Eine einheitliche Corporate Identity stärkt den Wiedererkennungswert über alle Medien hinweg. Zudem präsentierte sich WIN(D)SCHOOL auf Fach- und Branchenveranstaltungen, wodurch sowohl die öffentliche Wahrnehmung als auch die Vernetzung mit Bildungs- und Industriepartner:innen ausgebaut wurden. Insgesamt trägt die Öffentlichkeitsarbeit wesentlich zur nachhaltigen Verankerung des Projekts und zur Positionierung in der Energiewende bei.

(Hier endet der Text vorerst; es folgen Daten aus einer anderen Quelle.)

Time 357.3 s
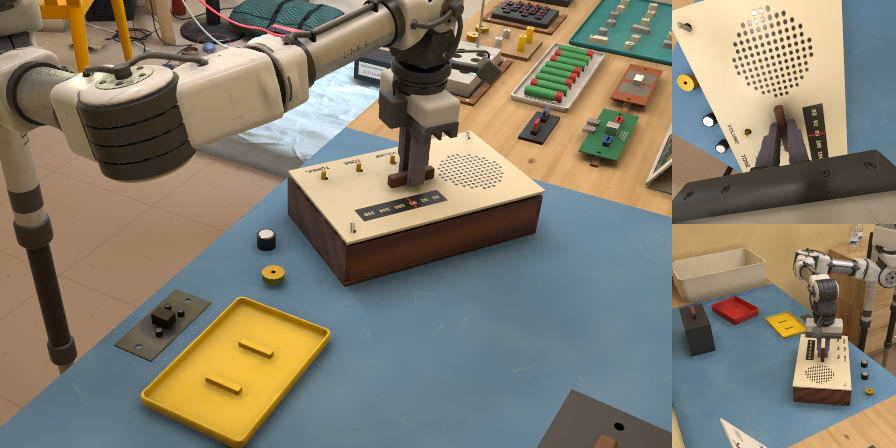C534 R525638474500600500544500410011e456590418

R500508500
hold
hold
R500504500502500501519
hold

Im Rahmen von WIN(D)SCHOOL konnten umfangreiche Bildungsangebote erfolgreich umgesetzt und kontinuierlich weiterentwickelt werden. Die modular aufgebauten Workshops erreichten über verschiedene Jahrgänge hinweg über 2.000 Schüler:innen und wurden an zahlreichen Hamburger Schulen durchgeführt. Besonders hervorzuheben ist die praxisnahe Vermittlung durch den Bau von Miniatur-Windkraftanlagen, die das Verständnis für erneuerbare Energien nachhaltig stärkt. Ergänzend wurden digitale Informationsangebote, Berufsorientierungsmodule sowie anschauliche Materialien wie Ausbildungsfilme und ein Kindermalbuch entwickelt. Durch die enge Zusammenarbeit mit Unternehmen und Bildungseinrichtungen konnten zudem konkrete Einblicke in Berufsperspektiven geschaffen und erste Brücken zwischen Schule und Arbeitswelt aufgebaut werden.